PDA

View Full Version : TextFileInput and Regular Expressions



kettle_anonymous
12-22-2005, 07:28 AM
Hi guys,


may somebody could help me a bit out:



I'd like to read a bunch of text files from a directory, where each text file contains the same datastructure but has slightly different names. Let's say the files have names like that:



FILE_A_123.txt
FILE_A_456.txt
FILE_A_789.txt



I tested a regex like



FILE\_A\_\d+\.txt



but it never works, even if i put only * just for testing i won't work.
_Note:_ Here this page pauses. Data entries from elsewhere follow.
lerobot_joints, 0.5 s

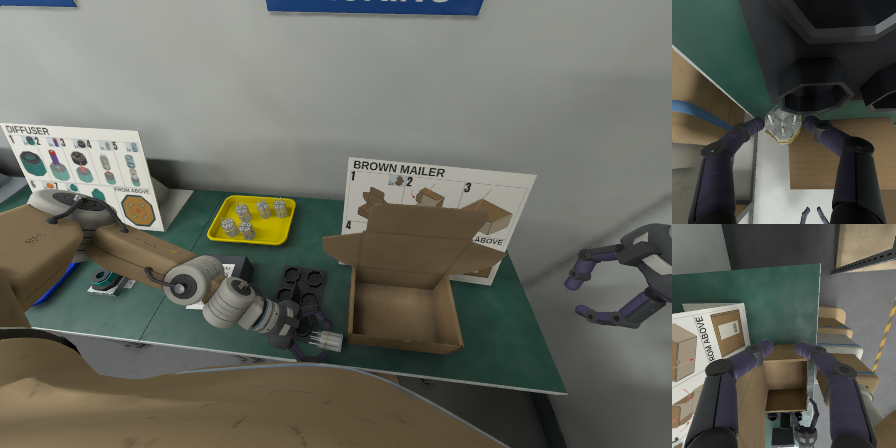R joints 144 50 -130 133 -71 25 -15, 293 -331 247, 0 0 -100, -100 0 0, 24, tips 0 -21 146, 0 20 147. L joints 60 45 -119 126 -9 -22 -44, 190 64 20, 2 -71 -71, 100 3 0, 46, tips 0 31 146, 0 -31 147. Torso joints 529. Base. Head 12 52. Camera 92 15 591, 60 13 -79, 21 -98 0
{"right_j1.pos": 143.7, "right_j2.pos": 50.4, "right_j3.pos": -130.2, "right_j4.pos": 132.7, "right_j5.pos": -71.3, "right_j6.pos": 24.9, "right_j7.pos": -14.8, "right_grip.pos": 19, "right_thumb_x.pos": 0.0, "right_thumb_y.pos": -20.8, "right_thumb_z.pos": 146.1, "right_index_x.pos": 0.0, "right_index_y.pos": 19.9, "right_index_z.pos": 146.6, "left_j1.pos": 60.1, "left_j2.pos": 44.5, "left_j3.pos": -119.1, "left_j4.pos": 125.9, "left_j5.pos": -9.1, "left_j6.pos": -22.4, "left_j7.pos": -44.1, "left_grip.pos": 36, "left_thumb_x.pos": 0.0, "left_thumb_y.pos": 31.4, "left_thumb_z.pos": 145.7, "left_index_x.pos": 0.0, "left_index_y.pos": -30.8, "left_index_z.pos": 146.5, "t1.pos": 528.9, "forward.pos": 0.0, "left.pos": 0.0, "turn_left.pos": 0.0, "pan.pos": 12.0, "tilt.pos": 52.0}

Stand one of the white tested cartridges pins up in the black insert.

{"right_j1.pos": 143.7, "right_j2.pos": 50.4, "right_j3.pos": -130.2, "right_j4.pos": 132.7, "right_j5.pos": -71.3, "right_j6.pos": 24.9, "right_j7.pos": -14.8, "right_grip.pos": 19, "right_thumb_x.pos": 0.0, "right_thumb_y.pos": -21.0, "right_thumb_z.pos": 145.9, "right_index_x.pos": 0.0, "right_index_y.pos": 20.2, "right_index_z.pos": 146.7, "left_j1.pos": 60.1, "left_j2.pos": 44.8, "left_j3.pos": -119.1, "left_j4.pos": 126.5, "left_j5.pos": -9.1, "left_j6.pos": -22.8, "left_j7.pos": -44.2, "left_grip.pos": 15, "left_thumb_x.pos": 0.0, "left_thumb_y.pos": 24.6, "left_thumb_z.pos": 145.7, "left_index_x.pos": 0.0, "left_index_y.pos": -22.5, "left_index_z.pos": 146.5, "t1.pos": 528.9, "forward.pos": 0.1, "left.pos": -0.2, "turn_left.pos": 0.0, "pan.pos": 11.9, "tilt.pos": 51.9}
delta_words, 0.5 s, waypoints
Could someone give me a hint how to set the parameters in this case ...



Thanks in advance,
Bastian

MattCasters
12-22-2005, 08:45 AM
Yeah, I've been planning to make this feature easier to use, but the solution is indeed a regular expression:

Directory: /Some/Directory
Possible Wildcard expressions:

FILE_A_.*.txt
FILE_[ABC]_[0-9][0-9][0-9]\.txt

Meaning:
. Any character
\. dot
* previous character repeated one or more times
[0-9] 0 until 9
[ABC] A, B or C

All the best.

Matt

bger77
12-22-2005, 08:53 AM
Thanks for your really fast reaction!

Meanwhile I played around with a little java file myself and found the problem just this minute.
I must admit that I'm really used to perl's regex style - and that simply differs a little from java's regex style.

So thank you a lot!

BR
Bastian

MattCasters
12-22-2005, 09:48 AM
No problem!

I don't know about Perl, but all other Unix tools basically work like java regexp: vi, sed, awk, ...
Maybe there are small differences, but for me so far it has worked great.
I onced loaded several *thousand* text files in one go. (don't ask)

Cheers,

Matt

dangerahead
02-04-2006, 06:09 PM
What about allowing the Text Field Input to take input from a "variable" value instead of a wildcard?

so we can use Javascript to determine the "file path" and "file name" strings.
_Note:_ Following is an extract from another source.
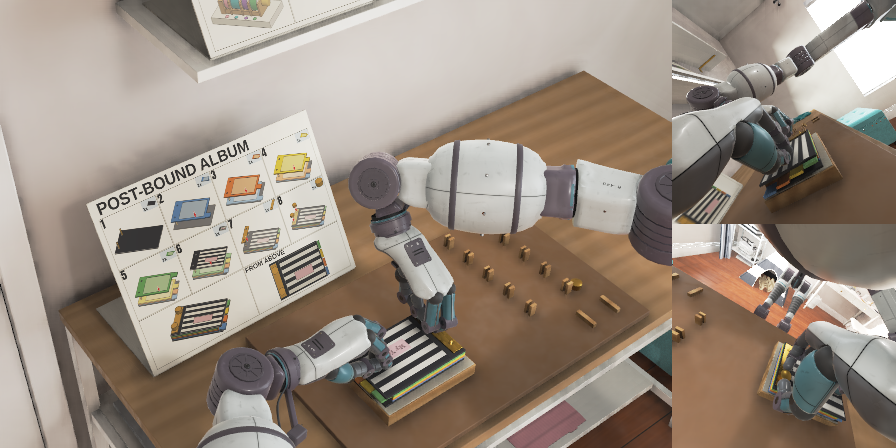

Doing the same with the "Text File Output" means we can use the same variable and
create loops to job through multiple text files

If it's possible to do this already can you please tell me how?

I need to convert 1000 text files to 1000 different text files for a render engine to work.

MattCasters
02-05-2006, 12:02 AM
Please see this reply:
HOW: multiple text files output to multiple text files? (http://forums.pentaho.org/showthread.php?t=48279)



Thanks,



Matt

mlu
01-30-2007, 04:14 AM
Directory: /Some/Directory
Possible Wildcard expressions:

FILE_A_.*.txt
FILE_[ABC]_[0-9][0-9][0-9]\.txt

Meaning:
. Any character
\. dot
* previous character repeated one or more times
[0-9] 0 until 9
[ABC] A, B or C



The wildcard expressions work well for files. But if I want to set variables for a directory, it didn't work! I think the problem is that the \ isn't allowed!

Attachment:
text-file_input.jpg show the input step with the variables
error.jpg show the error message which appears by previewing the transformation

Can somebody tell me, how I can use variables in the path?

Thanks.

sboden
01-30-2007, 07:30 AM
Problem is that wildcards are allowed for files, not for directories. And for directories it's not going to be easy (read "hard to impossible") to support, the APIs don't support it: you open a directory and then you read the list of files in there, you can't open a "wildcarded" directory.

You can use variables for directories, but not wildcards, meaning you can make a job that gets its directory to use from the environment but it will always still read from only 1 directory, which you can then change between executions.

What you seem to want to do is use a regular path and then try to squeeze in the last parts of the path in with the filename using wildcards, that's not the way it works.

Regards,
Sven